Python Pandas merge() - Merge DataFrames

Updated on December 27, 2024
merge() header image

Introduction

The merge() function in Python's Pandas library is a fundamental tool for combining data from multiple DataFrames, much like SQL joins. This capability is crucial when you're dealing with relational data, enabling you to bring together information from different sources efficiently and intuitively.

In this article, you will learn how to use the merge() function to join two DataFrames. Discover various join types, such as inner, outer, left, and right joins, and learn how to specify which columns to join on. This knowledge will help you handle data merging tasks with confidence and precision.

Understanding Basic DataFrame Merging

Performing an Inner Join

  1. Create two DataFrames with common and unique columns.

  2. Merge them using the merge() function by specifying the type of join.

    python
    import pandas as pd
    
    df1 = pd.DataFrame({
        'key': ['A', 'B', 'C', 'D'],
        'value_df1': [1, 2, 3, 5]
    })
    
    df2 = pd.DataFrame({
        'key': ['B', 'D', 'E', 'F'],
        'value_df2': [2, 4, 6, 8]
    })
    
    merged_inner = pd.merge(df1, df2, on='key', how='inner')
    print(merged_inner)
    

    This code merges df1 and df2 on the common column 'key' with an inner join. The result is a new DataFrame that includes only rows that have matching values in the 'key' column from both DataFrames.

Performing Outer, Left, and Right Joins

  1. Apply different types of joins to understand their behavior.
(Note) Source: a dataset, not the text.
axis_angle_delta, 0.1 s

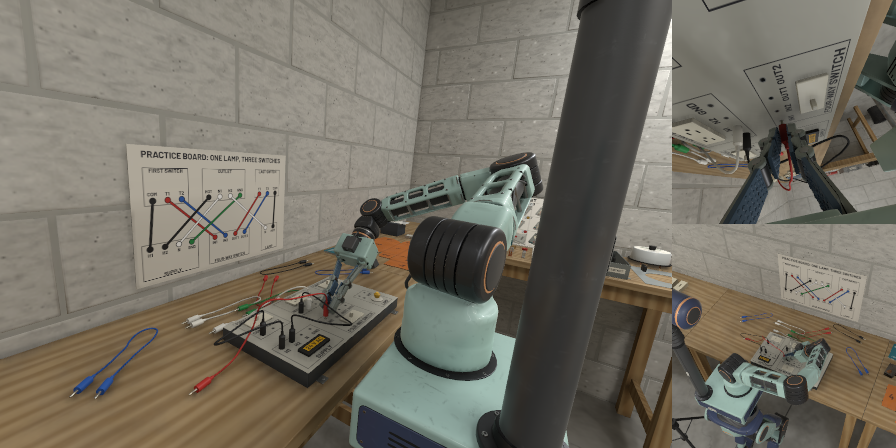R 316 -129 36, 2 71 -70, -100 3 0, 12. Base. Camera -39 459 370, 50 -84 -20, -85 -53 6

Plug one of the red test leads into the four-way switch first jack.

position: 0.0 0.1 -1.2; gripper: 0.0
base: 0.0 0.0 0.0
  2. Adjust the how parameter in the merge() function to change the join type.

    python
    merged_outer = pd.merge(df1, df2, on='key', how='outer')
    merged_left = pd.merge(df1, df2, on='key', how='left')
    merged_right = pd.merge(df1, df2, on='key', how='right')
    
    print("Outer Join:\n", merged_outer)
    print("Left Join:\n", merged_left)
    print("Right Join:\n", merged_right)
    
    • Outer join: Combines all rows from both DataFrames, filling in NaN where there are no matches.
    • Left join: Includes all rows from df1 and the matched rows from df2, filling in NaN in places of non-match.
    • Right join: Includes all rows from df2 and the matched rows from df1, filling in NaN in places of non-match.
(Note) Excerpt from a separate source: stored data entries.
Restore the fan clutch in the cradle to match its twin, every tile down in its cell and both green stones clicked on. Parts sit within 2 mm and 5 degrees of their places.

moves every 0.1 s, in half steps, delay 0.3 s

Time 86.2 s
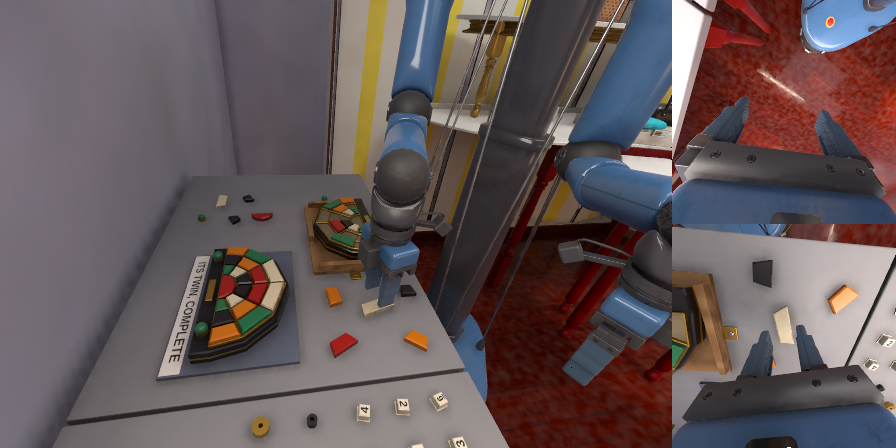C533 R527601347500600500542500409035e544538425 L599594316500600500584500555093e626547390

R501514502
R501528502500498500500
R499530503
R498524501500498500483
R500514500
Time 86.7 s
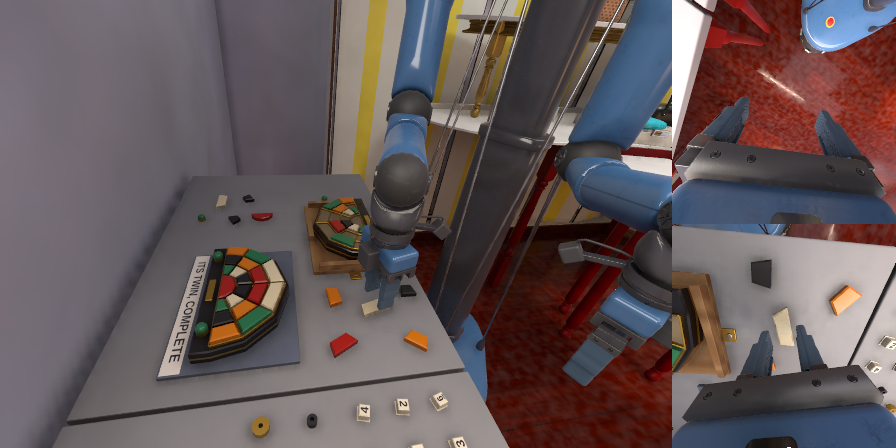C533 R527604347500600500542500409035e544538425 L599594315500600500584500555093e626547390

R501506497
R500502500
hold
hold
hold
Advanced Merging Techniques

Specifying Multiple Columns to Join On

  1. Create DataFrames with multiple common columns.

  2. Use merge() by specifying a list of columns.

    python
    df3 = pd.DataFrame({
        'key1': ['A', 'B', 'C'],
        'key2': ['X', 'Y', 'Z'],
        'value_df3': [1, 2, 3]
    })
    
    df4 = pd.DataFrame({
        'key1': ['B', 'C', 'D'],
        'key2': ['Y', 'Z', 'X'],
        'value_df4': [4, 5, 6]
    })
    
    merged_multiple_keys = pd.merge(df3, df4, on=['key1', 'key2'], how='inner')
    print(merged_multiple_keys)
    

    Here, df3 and df4 are merged on two columns, key1 and key2. The inner join type results in a DataFrame that includes only the rows with matching values in both specified columns from both DataFrames.

Using left_on and right_on for Mismatched Column Names

  1. Handle cases where the join columns have different names in the DataFrames.

  2. Specify left_on and right_on in the merge() function.

    python
    df5 = pd.DataFrame({
        'lkey': ['A', 'B', 'C'],
        'value': [1, 2, 3]
    })
    
    df6 = pd.DataFrame({
        'rkey': ['A', 'B', 'D'],
        'value': [4, 5, 6]
    })
    
    merged_different_keys = pd.merge(df5, df6, left_on='lkey', right_on='rkey', how='inner')
    print(merged_different_keys)
    

    This example demonstrates merging df5 and df6 where the keys have different names in each DataFrame, utilizing left_on and right_on to specify the corresponding columns.

Conclusion

The merge() function in Python’s Pandas library is an essential tool for combining DataFrames in various ways, mimicking the behavior of SQL joins. Using this function, you can effectively manage and analyze relational data by performing inner, outer, left, and right joins, as well as handling more complex scenarios involving multiple keys or mismatched column names. By mastering these techniques, you elevate your data manipulation skills, making data analysis tasks more streamlined and insightful.